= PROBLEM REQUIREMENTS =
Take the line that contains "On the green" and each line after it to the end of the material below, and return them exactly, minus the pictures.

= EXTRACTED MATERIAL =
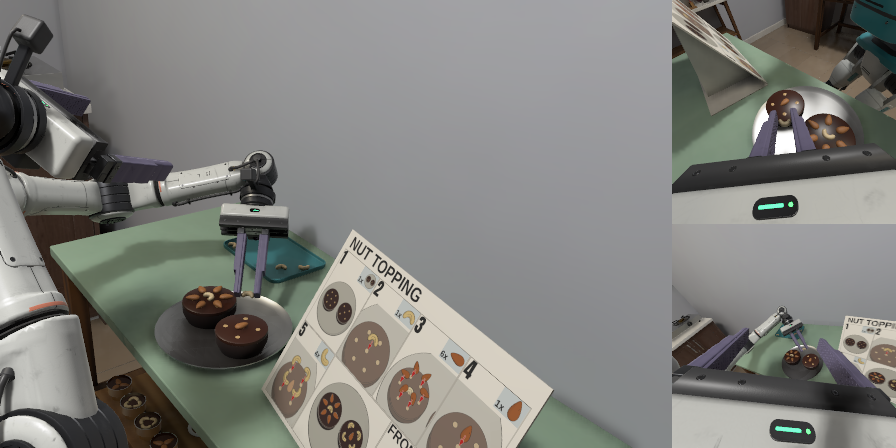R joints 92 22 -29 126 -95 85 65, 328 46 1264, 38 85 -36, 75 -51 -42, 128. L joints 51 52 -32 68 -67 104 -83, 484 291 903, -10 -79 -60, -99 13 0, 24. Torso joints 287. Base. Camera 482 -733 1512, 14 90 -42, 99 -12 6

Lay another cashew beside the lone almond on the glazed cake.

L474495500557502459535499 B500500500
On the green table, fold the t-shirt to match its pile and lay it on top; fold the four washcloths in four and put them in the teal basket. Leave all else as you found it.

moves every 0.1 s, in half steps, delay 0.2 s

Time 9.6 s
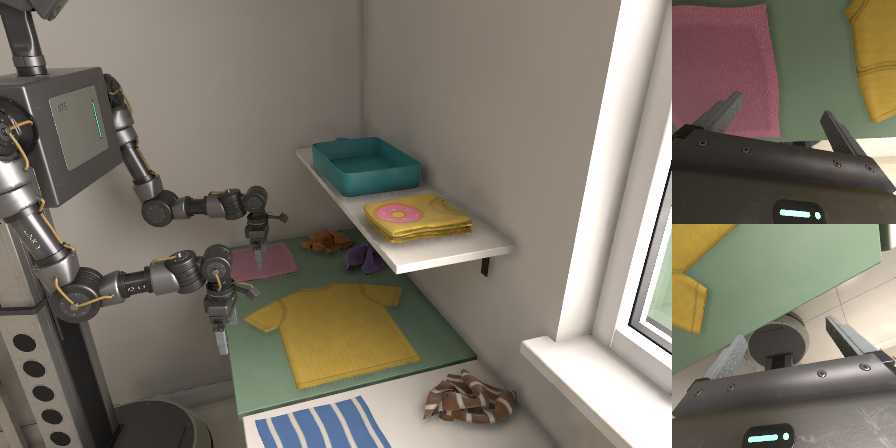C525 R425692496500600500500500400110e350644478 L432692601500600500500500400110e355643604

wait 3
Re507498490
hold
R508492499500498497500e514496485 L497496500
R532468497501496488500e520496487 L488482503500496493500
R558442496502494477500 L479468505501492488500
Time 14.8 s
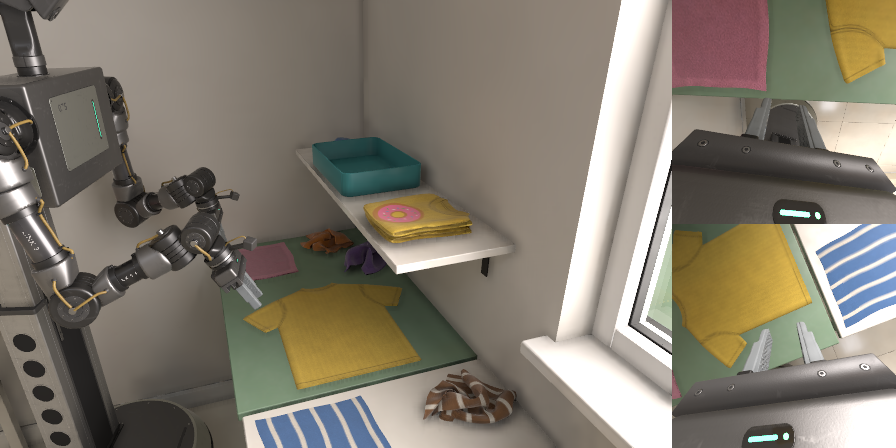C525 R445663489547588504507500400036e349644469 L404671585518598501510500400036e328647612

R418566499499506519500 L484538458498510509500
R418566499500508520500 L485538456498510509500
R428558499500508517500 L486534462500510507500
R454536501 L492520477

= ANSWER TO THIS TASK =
On the green table, fold the t-shirt to match its pile and lay it on top; fold the four washcloths in four and put them in the teal basket. Leave all else as you found it.

moves every 0.1 s, in half steps, delay 0.2 s

Time 9.6 s
C525 R425692496500600500500500400110e350644478 L432692601500600500500500400110e355643604

wait 3
Re507498490
hold
R508492499500498497500e514496485 L497496500
R532468497501496488500e520496487 L488482503500496493500
R558442496502494477500 L479468505501492488500
Time 14.8 s
C525 R445663489547588504507500400036e349644469 L404671585518598501510500400036e328647612

R418566499499506519500 L484538458498510509500
R418566499500508520500 L485538456498510509500
R428558499500508517500 L486534462500510507500
R454536501 L492520477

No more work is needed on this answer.